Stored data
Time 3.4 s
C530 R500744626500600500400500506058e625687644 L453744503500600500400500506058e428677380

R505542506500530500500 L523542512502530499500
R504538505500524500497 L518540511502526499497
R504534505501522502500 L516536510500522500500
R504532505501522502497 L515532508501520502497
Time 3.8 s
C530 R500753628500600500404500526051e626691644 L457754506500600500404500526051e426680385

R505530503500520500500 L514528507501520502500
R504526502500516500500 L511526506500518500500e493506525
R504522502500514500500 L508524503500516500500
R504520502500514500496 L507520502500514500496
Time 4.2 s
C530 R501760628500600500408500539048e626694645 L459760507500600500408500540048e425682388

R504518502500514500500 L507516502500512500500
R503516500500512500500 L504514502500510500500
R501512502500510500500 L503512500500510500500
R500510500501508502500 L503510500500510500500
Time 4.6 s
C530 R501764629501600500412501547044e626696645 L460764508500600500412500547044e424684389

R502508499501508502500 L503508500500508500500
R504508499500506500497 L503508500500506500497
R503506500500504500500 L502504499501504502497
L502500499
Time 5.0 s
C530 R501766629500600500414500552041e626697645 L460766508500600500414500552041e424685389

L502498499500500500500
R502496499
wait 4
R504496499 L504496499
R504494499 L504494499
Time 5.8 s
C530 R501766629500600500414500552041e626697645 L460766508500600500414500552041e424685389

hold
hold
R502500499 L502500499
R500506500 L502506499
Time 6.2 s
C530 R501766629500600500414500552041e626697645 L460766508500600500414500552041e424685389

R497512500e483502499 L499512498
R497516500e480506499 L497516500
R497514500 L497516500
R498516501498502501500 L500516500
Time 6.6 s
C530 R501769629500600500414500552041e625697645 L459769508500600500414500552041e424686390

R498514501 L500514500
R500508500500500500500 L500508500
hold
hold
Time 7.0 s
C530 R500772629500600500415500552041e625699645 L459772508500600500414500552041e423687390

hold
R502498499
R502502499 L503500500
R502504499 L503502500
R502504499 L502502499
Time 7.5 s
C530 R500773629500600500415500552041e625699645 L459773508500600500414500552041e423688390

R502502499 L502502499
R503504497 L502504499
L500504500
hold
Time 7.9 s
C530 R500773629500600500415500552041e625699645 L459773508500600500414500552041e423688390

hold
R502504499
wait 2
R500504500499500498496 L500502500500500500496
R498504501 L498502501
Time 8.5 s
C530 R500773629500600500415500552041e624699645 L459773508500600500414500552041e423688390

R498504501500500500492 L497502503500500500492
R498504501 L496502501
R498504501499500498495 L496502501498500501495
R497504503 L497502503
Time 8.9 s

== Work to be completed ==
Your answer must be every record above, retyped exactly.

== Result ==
Time 3.4 s
C530 R500744626500600500400500506058e625687644 L453744503500600500400500506058e428677380

R505542506500530500500 L523542512502530499500
R504538505500524500497 L518540511502526499497
R504534505501522502500 L516536510500522500500
R504532505501522502497 L515532508501520502497
Time 3.8 s
C530 R500753628500600500404500526051e626691644 L457754506500600500404500526051e426680385

R505530503500520500500 L514528507501520502500
R504526502500516500500 L511526506500518500500e493506525
R504522502500514500500 L508524503500516500500
R504520502500514500496 L507520502500514500496
Time 4.2 s
C530 R501760628500600500408500539048e626694645 L459760507500600500408500540048e425682388

R504518502500514500500 L507516502500512500500
R503516500500512500500 L504514502500510500500
R501512502500510500500 L503512500500510500500
R500510500501508502500 L503510500500510500500
Time 4.6 s
C530 R501764629501600500412501547044e626696645 L460764508500600500412500547044e424684389

R502508499501508502500 L503508500500508500500
R504508499500506500497 L503508500500506500497
R503506500500504500500 L502504499501504502497
L502500499
Time 5.0 s
C530 R501766629500600500414500552041e626697645 L460766508500600500414500552041e424685389

L502498499500500500500
R502496499
wait 4
R504496499 L504496499
R504494499 L504494499
Time 5.8 s
C530 R501766629500600500414500552041e626697645 L460766508500600500414500552041e424685389

hold
hold
R502500499 L502500499
R500506500 L502506499
Time 6.2 s
C530 R501766629500600500414500552041e626697645 L460766508500600500414500552041e424685389

R497512500e483502499 L499512498
R497516500e480506499 L497516500
R497514500 L497516500
R498516501498502501500 L500516500
Time 6.6 s
C530 R501769629500600500414500552041e625697645 L459769508500600500414500552041e424686390

R498514501 L500514500
R500508500500500500500 L500508500
hold
hold
Time 7.0 s
C530 R500772629500600500415500552041e625699645 L459772508500600500414500552041e423687390

hold
R502498499
R502502499 L503500500
R502504499 L503502500
R502504499 L502502499
Time 7.5 s
C530 R500773629500600500415500552041e625699645 L459773508500600500414500552041e423688390

R502502499 L502502499
R503504497 L502504499
L500504500
hold
Time 7.9 s
C530 R500773629500600500415500552041e625699645 L459773508500600500414500552041e423688390

hold
R502504499
wait 2
R500504500499500498496 L500502500500500500496
R498504501 L498502501
Time 8.5 s
C530 R500773629500600500415500552041e624699645 L459773508500600500414500552041e423688390

R498504501500500500492 L497502503500500500492
R498504501 L496502501
R498504501499500498495 L496502501498500501495
R497504503 L497502503
Time 8.9 s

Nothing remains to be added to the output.